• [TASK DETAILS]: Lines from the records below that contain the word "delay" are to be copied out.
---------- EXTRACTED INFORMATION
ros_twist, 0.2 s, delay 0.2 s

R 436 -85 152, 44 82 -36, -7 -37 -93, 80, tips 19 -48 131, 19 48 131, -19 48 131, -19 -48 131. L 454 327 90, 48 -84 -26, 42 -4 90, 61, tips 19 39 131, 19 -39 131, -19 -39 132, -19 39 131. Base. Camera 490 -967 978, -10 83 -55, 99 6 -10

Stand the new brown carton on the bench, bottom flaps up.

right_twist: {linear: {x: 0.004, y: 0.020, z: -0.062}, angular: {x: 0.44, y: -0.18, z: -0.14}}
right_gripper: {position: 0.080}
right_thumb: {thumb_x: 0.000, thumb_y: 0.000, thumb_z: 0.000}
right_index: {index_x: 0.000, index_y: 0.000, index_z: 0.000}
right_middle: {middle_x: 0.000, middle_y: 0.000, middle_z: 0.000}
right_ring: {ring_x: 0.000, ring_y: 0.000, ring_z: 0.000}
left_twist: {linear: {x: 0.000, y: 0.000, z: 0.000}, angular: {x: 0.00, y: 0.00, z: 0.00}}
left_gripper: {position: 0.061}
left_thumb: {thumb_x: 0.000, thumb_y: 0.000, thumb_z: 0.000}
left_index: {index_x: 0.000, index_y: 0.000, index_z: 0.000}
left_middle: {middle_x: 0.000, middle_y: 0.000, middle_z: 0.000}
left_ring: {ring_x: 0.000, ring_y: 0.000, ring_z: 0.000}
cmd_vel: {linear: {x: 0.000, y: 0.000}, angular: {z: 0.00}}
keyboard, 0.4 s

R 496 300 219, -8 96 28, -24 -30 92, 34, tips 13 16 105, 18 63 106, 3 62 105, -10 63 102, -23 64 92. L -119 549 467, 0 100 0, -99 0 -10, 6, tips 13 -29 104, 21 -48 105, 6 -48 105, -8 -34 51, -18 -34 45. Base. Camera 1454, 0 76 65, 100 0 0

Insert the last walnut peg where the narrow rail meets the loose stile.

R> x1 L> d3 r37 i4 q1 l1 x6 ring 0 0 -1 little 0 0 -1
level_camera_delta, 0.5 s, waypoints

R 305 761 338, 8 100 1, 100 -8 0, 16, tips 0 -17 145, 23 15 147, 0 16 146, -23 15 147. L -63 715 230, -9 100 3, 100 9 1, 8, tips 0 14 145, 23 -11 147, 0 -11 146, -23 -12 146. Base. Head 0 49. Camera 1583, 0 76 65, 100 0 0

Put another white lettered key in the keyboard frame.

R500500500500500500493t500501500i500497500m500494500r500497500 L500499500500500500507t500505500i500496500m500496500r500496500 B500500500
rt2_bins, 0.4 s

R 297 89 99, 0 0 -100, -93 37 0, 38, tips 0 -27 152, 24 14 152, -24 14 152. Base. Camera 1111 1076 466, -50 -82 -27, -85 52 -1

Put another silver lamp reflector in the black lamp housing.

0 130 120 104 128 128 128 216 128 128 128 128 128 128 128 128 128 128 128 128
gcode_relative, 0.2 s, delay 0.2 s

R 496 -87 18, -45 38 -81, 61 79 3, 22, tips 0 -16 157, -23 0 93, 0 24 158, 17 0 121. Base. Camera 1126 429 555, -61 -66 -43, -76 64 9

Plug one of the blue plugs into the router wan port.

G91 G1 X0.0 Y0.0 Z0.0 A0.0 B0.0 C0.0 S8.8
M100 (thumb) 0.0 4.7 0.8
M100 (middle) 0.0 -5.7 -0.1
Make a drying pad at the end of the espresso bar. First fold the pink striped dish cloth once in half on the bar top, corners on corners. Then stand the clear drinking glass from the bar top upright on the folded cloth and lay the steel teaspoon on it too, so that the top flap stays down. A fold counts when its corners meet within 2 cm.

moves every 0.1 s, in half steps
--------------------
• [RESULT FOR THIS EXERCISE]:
ros_twist, 0.2 s, delay 0.2 s
gcode_relative, 0.2 s, delay 0.2 s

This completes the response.